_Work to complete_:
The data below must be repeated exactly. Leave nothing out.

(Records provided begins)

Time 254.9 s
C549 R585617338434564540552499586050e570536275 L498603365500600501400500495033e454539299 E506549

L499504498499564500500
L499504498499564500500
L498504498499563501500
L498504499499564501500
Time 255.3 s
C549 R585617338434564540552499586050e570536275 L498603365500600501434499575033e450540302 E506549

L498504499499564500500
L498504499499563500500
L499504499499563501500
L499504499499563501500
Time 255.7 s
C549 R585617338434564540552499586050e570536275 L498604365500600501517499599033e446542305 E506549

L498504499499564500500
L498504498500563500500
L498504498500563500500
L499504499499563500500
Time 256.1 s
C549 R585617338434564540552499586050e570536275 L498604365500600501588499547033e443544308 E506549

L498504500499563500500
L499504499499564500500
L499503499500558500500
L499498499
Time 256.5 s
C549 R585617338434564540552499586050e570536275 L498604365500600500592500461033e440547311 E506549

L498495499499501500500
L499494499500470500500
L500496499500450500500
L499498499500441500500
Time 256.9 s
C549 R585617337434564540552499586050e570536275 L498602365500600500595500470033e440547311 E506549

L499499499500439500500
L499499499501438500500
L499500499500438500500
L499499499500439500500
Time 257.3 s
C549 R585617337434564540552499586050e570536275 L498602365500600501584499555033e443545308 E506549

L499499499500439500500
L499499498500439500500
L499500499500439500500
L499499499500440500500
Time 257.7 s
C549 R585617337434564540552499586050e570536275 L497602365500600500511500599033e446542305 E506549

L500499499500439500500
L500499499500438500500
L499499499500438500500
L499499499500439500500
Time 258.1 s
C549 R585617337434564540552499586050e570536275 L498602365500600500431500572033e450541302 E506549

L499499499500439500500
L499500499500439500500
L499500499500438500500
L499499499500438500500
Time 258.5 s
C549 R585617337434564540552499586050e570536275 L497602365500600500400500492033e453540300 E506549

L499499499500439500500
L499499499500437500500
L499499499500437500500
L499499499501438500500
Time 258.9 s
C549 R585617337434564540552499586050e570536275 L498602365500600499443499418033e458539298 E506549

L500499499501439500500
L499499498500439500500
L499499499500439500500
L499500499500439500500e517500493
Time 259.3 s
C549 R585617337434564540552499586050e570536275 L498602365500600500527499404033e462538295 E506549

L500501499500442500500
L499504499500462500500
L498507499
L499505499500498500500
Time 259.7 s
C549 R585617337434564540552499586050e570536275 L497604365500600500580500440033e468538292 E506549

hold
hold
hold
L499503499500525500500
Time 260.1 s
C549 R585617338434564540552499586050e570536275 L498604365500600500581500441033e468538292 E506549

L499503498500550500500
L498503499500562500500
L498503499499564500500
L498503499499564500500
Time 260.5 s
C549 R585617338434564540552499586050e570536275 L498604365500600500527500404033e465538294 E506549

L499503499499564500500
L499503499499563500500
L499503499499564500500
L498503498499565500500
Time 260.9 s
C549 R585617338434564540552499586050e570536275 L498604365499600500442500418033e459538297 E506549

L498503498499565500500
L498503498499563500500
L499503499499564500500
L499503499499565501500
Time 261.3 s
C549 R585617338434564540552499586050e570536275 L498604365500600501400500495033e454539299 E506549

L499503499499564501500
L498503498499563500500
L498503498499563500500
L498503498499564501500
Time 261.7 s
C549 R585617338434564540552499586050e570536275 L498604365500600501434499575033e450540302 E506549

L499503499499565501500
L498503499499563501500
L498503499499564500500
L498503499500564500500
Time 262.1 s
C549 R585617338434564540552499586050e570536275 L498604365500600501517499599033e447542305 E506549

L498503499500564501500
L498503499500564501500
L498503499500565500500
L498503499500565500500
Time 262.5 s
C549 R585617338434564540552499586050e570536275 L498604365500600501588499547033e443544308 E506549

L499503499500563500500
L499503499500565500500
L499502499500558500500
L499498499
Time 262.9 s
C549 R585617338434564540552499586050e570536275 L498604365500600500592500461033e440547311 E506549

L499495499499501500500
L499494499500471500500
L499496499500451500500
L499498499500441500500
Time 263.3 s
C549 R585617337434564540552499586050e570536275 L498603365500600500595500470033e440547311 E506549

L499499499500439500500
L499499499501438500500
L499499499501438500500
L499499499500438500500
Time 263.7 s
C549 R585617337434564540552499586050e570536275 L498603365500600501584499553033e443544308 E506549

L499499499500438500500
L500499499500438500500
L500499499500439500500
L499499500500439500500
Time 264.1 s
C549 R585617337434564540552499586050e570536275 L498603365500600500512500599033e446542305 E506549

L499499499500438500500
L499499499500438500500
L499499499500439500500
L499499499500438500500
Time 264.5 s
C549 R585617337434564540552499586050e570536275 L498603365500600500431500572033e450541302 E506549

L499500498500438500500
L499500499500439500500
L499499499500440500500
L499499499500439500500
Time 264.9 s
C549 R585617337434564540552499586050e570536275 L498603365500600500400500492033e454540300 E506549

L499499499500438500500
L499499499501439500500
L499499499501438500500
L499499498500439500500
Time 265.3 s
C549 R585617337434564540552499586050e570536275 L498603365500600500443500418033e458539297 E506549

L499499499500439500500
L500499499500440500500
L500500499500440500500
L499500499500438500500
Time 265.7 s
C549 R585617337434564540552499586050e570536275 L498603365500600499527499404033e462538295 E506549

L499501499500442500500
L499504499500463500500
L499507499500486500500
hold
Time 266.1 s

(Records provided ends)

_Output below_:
Time 254.9 s
C549 R585617338434564540552499586050e570536275 L498603365500600501400500495033e454539299 E506549

L499504498499564500500
L499504498499564500500
L498504498499563501500
L498504499499564501500
Time 255.3 s
C549 R585617338434564540552499586050e570536275 L498603365500600501434499575033e450540302 E506549

L498504499499564500500
L498504499499563500500
L499504499499563501500
L499504499499563501500
Time 255.7 s
C549 R585617338434564540552499586050e570536275 L498604365500600501517499599033e446542305 E506549

L498504499499564500500
L498504498500563500500
L498504498500563500500
L499504499499563500500
Time 256.1 s
C549 R585617338434564540552499586050e570536275 L498604365500600501588499547033e443544308 E506549

L498504500499563500500
L499504499499564500500
L499503499500558500500
L499498499
Time 256.5 s
C549 R585617338434564540552499586050e570536275 L498604365500600500592500461033e440547311 E506549

L498495499499501500500
L499494499500470500500
L500496499500450500500
L499498499500441500500
Time 256.9 s
C549 R585617337434564540552499586050e570536275 L498602365500600500595500470033e440547311 E506549

L499499499500439500500
L499499499501438500500
L499500499500438500500
L499499499500439500500
Time 257.3 s
C549 R585617337434564540552499586050e570536275 L498602365500600501584499555033e443545308 E506549

L499499499500439500500
L499499498500439500500
L499500499500439500500
L499499499500440500500
Time 257.7 s
C549 R585617337434564540552499586050e570536275 L497602365500600500511500599033e446542305 E506549

L500499499500439500500
L500499499500438500500
L499499499500438500500
L499499499500439500500
Time 258.1 s
C549 R585617337434564540552499586050e570536275 L498602365500600500431500572033e450541302 E506549

L499499499500439500500
L499500499500439500500
L499500499500438500500
L499499499500438500500
Time 258.5 s
C549 R585617337434564540552499586050e570536275 L497602365500600500400500492033e453540300 E506549

L499499499500439500500
L499499499500437500500
L499499499500437500500
L499499499501438500500
Time 258.9 s
C549 R585617337434564540552499586050e570536275 L498602365500600499443499418033e458539298 E506549

L500499499501439500500
L499499498500439500500
L499499499500439500500
L499500499500439500500e517500493
Time 259.3 s
C549 R585617337434564540552499586050e570536275 L498602365500600500527499404033e462538295 E506549

L500501499500442500500
L499504499500462500500
L498507499
L499505499500498500500
Time 259.7 s
C549 R585617337434564540552499586050e570536275 L497604365500600500580500440033e468538292 E506549

hold
hold
hold
L499503499500525500500
Time 260.1 s
C549 R585617338434564540552499586050e570536275 L498604365500600500581500441033e468538292 E506549

L499503498500550500500
L498503499500562500500
L498503499499564500500
L498503499499564500500
Time 260.5 s
C549 R585617338434564540552499586050e570536275 L498604365500600500527500404033e465538294 E506549

L499503499499564500500
L499503499499563500500
L499503499499564500500
L498503498499565500500
Time 260.9 s
C549 R585617338434564540552499586050e570536275 L498604365499600500442500418033e459538297 E506549

L498503498499565500500
L498503498499563500500
L499503499499564500500
L499503499499565501500
Time 261.3 s
C549 R585617338434564540552499586050e570536275 L498604365500600501400500495033e454539299 E506549

L499503499499564501500
L498503498499563500500
L498503498499563500500
L498503498499564501500
Time 261.7 s
C549 R585617338434564540552499586050e570536275 L498604365500600501434499575033e450540302 E506549

L499503499499565501500
L498503499499563501500
L498503499499564500500
L498503499500564500500
Time 262.1 s
C549 R585617338434564540552499586050e570536275 L498604365500600501517499599033e447542305 E506549

L498503499500564501500
L498503499500564501500
L498503499500565500500
L498503499500565500500
Time 262.5 s
C549 R585617338434564540552499586050e570536275 L498604365500600501588499547033e443544308 E506549

L499503499500563500500
L499503499500565500500
L499502499500558500500
L499498499
Time 262.9 s
C549 R585617338434564540552499586050e570536275 L498604365500600500592500461033e440547311 E506549

L499495499499501500500
L499494499500471500500
L499496499500451500500
L499498499500441500500
Time 263.3 s
C549 R585617337434564540552499586050e570536275 L498603365500600500595500470033e440547311 E506549

L499499499500439500500
L499499499501438500500
L499499499501438500500
L499499499500438500500
Time 263.7 s
C549 R585617337434564540552499586050e570536275 L498603365500600501584499553033e443544308 E506549

L499499499500438500500
L500499499500438500500
L500499499500439500500
L499499500500439500500
Time 264.1 s
C549 R585617337434564540552499586050e570536275 L498603365500600500512500599033e446542305 E506549

L499499499500438500500
L499499499500438500500
L499499499500439500500
L499499499500438500500
Time 264.5 s
C549 R585617337434564540552499586050e570536275 L498603365500600500431500572033e450541302 E506549

L499500498500438500500
L499500499500439500500
L499499499500440500500
L499499499500439500500
Time 264.9 s
C549 R585617337434564540552499586050e570536275 L498603365500600500400500492033e454540300 E506549

L499499499500438500500
L499499499501439500500
L499499499501438500500
L499499498500439500500
Time 265.3 s
C549 R585617337434564540552499586050e570536275 L498603365500600500443500418033e458539297 E506549

L499499499500439500500
L500499499500440500500
L500500499500440500500
L499500499500438500500
Time 265.7 s
C549 R585617337434564540552499586050e570536275 L498603365500600499527499404033e462538295 E506549

L499501499500442500500
L499504499500463500500
L499507499500486500500
hold
Time 266.1 s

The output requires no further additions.